Microsoft released CRM 3.0 Mobile today ...

http://www.microsoft.com/downloads/details.aspx?FamilyID=ea5a3566-7ec8-4afe-bbfa-91e7210c55c4&DisplayLang=en

Unfortunately, CRM 3.0 Mobile only supports GPRS, which means, for example, Treo 700w users such as myself on Verizon can't sync via Verizon's broadband network. Verizon supports EV-DO, which is much faster than GPRS.

Knowing Microsoft, I'm sure they had good business reasons to do this ... I just haven't a clue what they are. The Treo 700 is a blackberry-killer. I should know - I've had mine for a few months now and I love it. My e-Mail, appointments, contacts, and tasks sync wirelessly where ever I am. Sync-ing wirelessly like this, versus in a cradle, is an ENORMOUS deal. It's so much easier and convenient. The thought of CRM 3.0 Mobile on a Treo 700 synced wirelessly had my heart pounding - we'd sell em' like hotcakes. Oh well.

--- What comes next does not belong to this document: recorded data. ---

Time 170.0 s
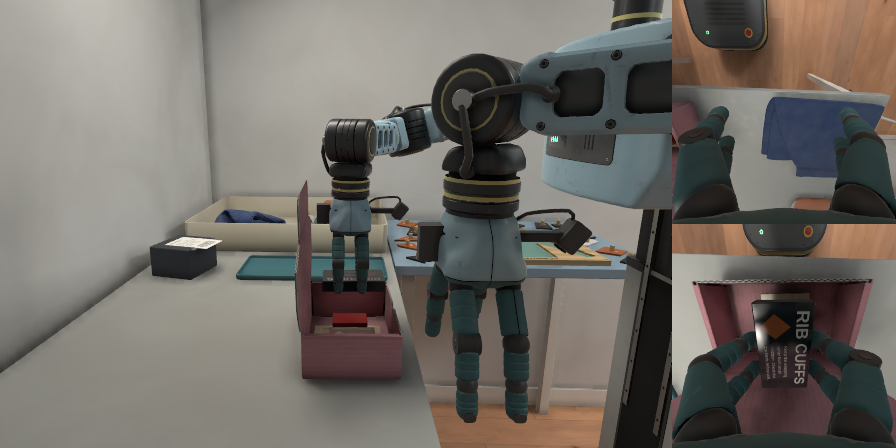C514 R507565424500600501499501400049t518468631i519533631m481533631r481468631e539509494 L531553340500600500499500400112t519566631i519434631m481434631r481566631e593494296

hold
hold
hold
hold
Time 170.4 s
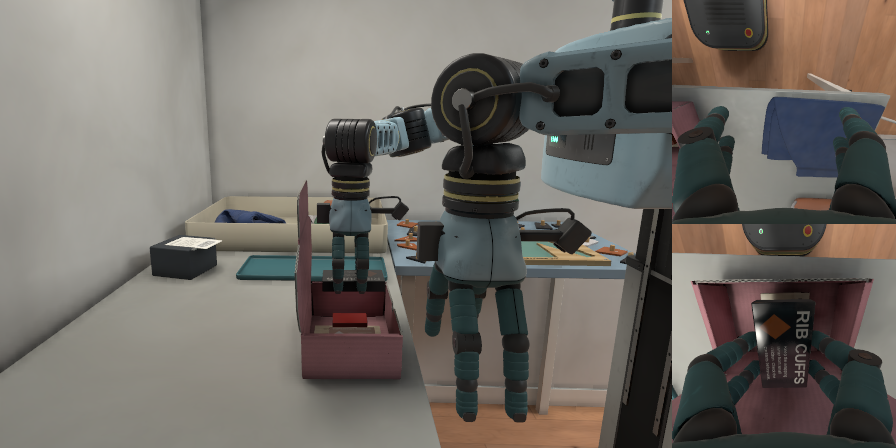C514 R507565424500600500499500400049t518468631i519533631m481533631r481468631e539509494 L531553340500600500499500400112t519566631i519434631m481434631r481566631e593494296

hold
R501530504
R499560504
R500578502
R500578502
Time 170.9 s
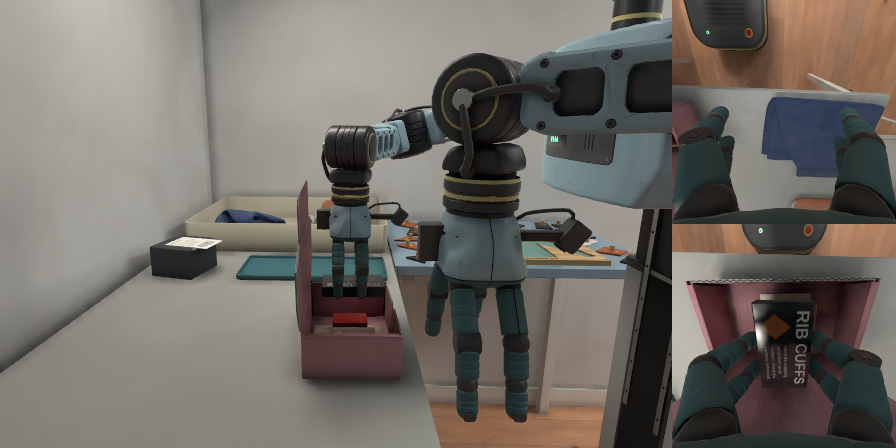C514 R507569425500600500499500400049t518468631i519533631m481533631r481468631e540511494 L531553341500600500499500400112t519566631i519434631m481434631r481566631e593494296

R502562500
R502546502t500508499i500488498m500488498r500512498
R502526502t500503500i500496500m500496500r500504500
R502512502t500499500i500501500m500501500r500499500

Nonetheless, I'm still excited to get CRM 3.0 Mobile installed and our salespeople using it. I'll put out updates on how our implementation of it goes.

Wednesday, March 29, 2006

"Notes from the Field" Begins ...

I've been considering doing a blog on Microsoft CRM, but there'd seemed to be a lot of terrific ones out their on the subject, so I hesitated. A good number of those blogs are from members of the CRM development team and are packed with great information and terrific technical insights. Yet, their focus is on making Microsoft CRM a great product, whilst I (and, lest I forget, my incredible colleagues at SCG) are focused on making Microsoft CRM work for our clients. And, as I suspect you've guessed, making CRM "work for our clients" isn't even half the time about getting it installed properly, cleaning out the errors, and setting up the bells and whistles. It's about making sure Microsoft CRM does what it's designed to do ... make businesses work better.

And to do that, you need a person like me who's personally implemented Microsoft CRM umpteen (technical term) times and works with Microsoft CRM customers everyday to help realize its full potential. And let me tell you, there's a whole lot of potential. Microsoft CRM 3.0 is an incredible product/tool/system; it's a Ferrari, no doubt about it. You just need a greasy-hand'd Ferrari mechanic like me to help you out.

So - there's the experience I'm trying to capture, and hopefully along the way, pass on some valuable information to any folks who are interested to listen. "Notes from the Field" people is what it's all about.